Evaluation of Camera Motion in Stereo-DIC

The full-field nature of stereo-digital image correlation (stereo-DIC) makes it a widespread technique with vast possibilities. The uncertainty quantification of the technique is however not yet fully understood due to the non-linear optical-numerical measurement chain, limiting analytical research of the technique. Camera motion is a perfect example of this; it is hard to measure and the influence of it is not yet investigated. A simulator (presented in [Balcaen et al. Finite element based image generator for stereo-DIC uncertainty quantification applied on stereo-DIC calibration, 2016] and used in [Balcaen et al. Stereo-DIC uncertainty quantification based on simulated images, 2016]) is used to study how camera motion during a test influences the resulting deformation-and strain-field.
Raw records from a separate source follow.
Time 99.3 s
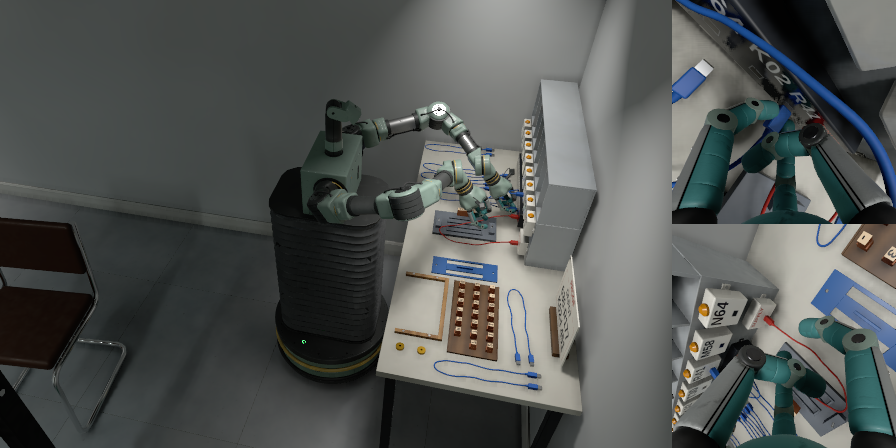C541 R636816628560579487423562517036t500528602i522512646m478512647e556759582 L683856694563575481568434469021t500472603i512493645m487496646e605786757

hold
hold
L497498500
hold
Since the exact imposed deformation-field is known in a simulator the resulting errors can be clearly identified. Camera motion between the calibration-stage and the actual measurement is not investigated since this comes down to a poorly calibrated rig. We refer to the literature for more information concerning the influence of poor calibration data on measurement results. Numerous tests indicate that small camera-rotations can introduce a linear displacement-offset and thus also a constant strain-offset, mainly depending on the focal length of the lenses and the angle of rotation. Camera translation on the other side seems to be less pernicious.